Sendmail STARTTLS error

can your post your sendmail.mc file?

Here you go,

dnl#
include(`../m4/cf.m4')
VERSIONID(`default setup for Slackware Linux')dnl
OSTYPE(`linux')dnl
define('confDOMAIN_NAME', '$w.$m')dnl
dnl#
define(`confCACERT_PATH', `/etc/mail/certs')dnl
define(`confCACERT', `/etc/mail/certs/cacert.pem')dnl
define(`confSERVER_CERT', `/etc/mail/certs/server-cert.pem')dnl
define(`confSERVER_KEY', `/etc/mail/certs/server-key.pem')dnl  
define(`confCLIENT_CERT', `/etc/mail/certs/server-cert.pem')dnl
define(`confCLIENT_KEY', `/etc/mail/certs/server-key.pem')dnl    
dnl# These settings help protect against people verifying email addresses
dnl# at your site in order to send you email that you probably don't want:
define(`confPRIVACY_FLAGS', `authwarnings,novrfy,noexpn,restrictqrun')dnl
dnl# No timeout for ident:
define(`confTO_IDENT', `0')dnl
dnl# See the README in /usr/share/sendmail/cf for a ton of information on
dnl# how these options work:
FEATURE(`use_cw_file')dnl  
FEATURE(`use_ct_file')dnl
FEATURE(`mailertable',`hash -o /etc/mail/mailertable.db')dnl
FEATURE(`virtusertable',`hash -o /etc/mail/virtusertable.db')dnl
FEATURE(`access_db', `hash -T<TMPF> /etc/mail/access')dnl
FEATURE(`blacklist_recipients')dnl
FEATURE(`local_procmail',`',`procmail -t -Y -a $h -d $u')dnl
FEATURE(`always_add_domain')dnl
FEATURE(`redirect')dnl
FEATURE(`no_default_msa')dnl
FEATURE(`enhdnsbl', `b.barracudacentral.org', `"550 Rejected: IP in Barracuda RBL"')dnl
FEATURE(`enhdnsbl', `z.mailspike.net', `"550 Rejected: IP found in mailspike RBL"')dnl
FEATURE(`dnsbl', `korea.services.net', `"550 Rejected: Email rejected due to sending server misconfiguration - see http://korea.services.net"')dnl
INPUT_MAIL_FILTER(`clamav', `S=local:/var/run/clamav/clmilter.sock, F=, T=S:4m;R:4m;C:30s;E:10m')dnl
INPUT_MAIL_FILTER(`opendkim',`S=local:/var/run/dkim/dkim.sock')dnl
define(`confINPUT_MAIL_FILTERS', `clamav, opendkim')dnl
dnl# Also accept mail for localhost.localdomain:
LOCAL_DOMAIN(`localhost.localdomain')dnl
MAILER(local)dnl
MAILER(smtp)dnl
MAILER(procmail)dnl
dnl# Allow SASL authentication/relaying:
define(`confAUTH_OPTIONS', `A p y')dnl
define(`confAUTH_MECHANISMS', `LOGIN PLAIN DIGEST-MD5 CRAM-MD5')dnl
TRUST_AUTH_MECH(`LOGIN PLAIN DIGEST-MD5 CRAM-MD5')dnl
DAEMON_OPTIONS(`Port=smtp, Name=MTA')dnl
dnl DAEMON_OPTIONS(`Port=587, Name=MSA, M=E')dnl
dnl# Daemon options after M= below that might need to be changed are:
dnl# s (allow SSL, not only TLS)
dnl# a (require authentication)
DAEMON_OPTIONS(`Port=smtps, Name=MSA-SSL, M=Esa')dnl
LOCAL_CONFIG
dnl# Do not allow the weak SSLv2:
O CipherList=ALL:!ADH:!NULL:!EXPORT56:RC4+RSA:+HIGH:+MEDIUM:-LOW:+SSLv3:+TLSv1:-SSLv2:+EXP:+eNULL

Ken

This looks like it might take a while lol

I'll update once It completes and I rebuild and verify

Ken

It does.  Depending upon the cpu and memory, it may take a very long while.  Don't be concerned.

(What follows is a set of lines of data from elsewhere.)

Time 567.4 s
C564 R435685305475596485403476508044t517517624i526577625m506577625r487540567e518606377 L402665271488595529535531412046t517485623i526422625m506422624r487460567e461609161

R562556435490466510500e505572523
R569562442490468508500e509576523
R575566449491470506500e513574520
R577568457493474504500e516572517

And if you still can't get that domain to cooperate, you can disable encryption to that domain in /etc/mail/access

Add a line                           Try_TLS:<partial or full destination hostname / mx record>     NO

That will tell sendmail to skip the TLS handshake on that domain.  When I was running sendmail I had a few domains that just wouldn't complete handshake, and sendmail does not fallback to an unencrypted connection.

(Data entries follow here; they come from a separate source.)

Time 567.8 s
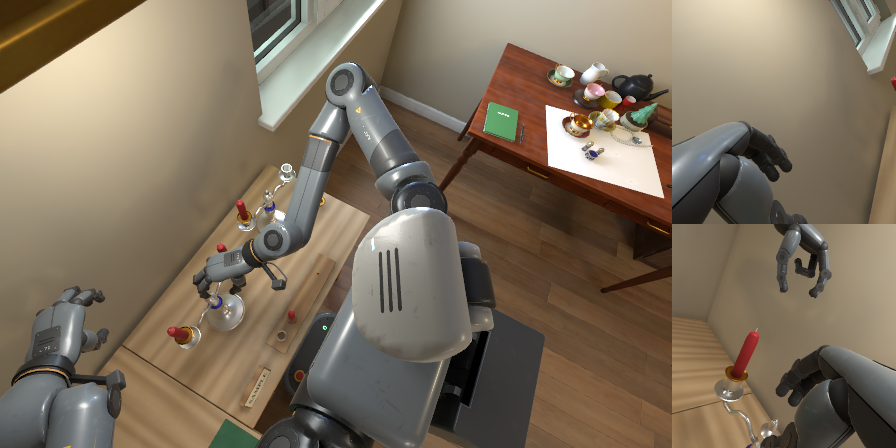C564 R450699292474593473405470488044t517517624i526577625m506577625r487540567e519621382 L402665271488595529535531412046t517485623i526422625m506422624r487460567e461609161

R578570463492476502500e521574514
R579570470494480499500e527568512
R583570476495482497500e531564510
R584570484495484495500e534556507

use of the try_tls in the access depends upon the version of sendmail running.

+SSLv3: indicates that you are allowing SSLv3 but it has been removed from most servers by now.

What the client allows is of little importance as long as the client can negotiate the options available from the server

try the following from the sendmail on which the email lands to reach the remote
openssl s_client -connect server.domain.org -starttls smtp

Look at the protocol, certificate information...

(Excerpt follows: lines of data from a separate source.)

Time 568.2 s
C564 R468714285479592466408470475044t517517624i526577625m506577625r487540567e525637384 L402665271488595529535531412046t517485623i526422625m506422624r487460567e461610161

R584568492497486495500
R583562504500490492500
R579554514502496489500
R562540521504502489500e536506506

Sorry for the delay, I had to run out for a while.

[ Jan Springer ] -
I've rebuilt my cf file and restarted Sendmail... No change

[ Scott Silva ] -
I've tried the TRY_TLS with no success. It works great for communication issues (TLS client errors) w/ Ironports etc

[ arnold ] -
Great idea, but no luck nothing to connect to except http/https ports which go to an outlook web app.
I do know that mail sent to recipients go to a different address,

To me it looks like there's something wrong with the senders certificate and my server's refusing to accept it.
Am I looking at it wrong?

Is that a self-signed certificate?  If so, are you sure that all of values (i.e., fqdn) were entered correctly?

Ok

I've just pulled logs going back to October 16th, and aside from this one server there are only two other servers that have generated this error.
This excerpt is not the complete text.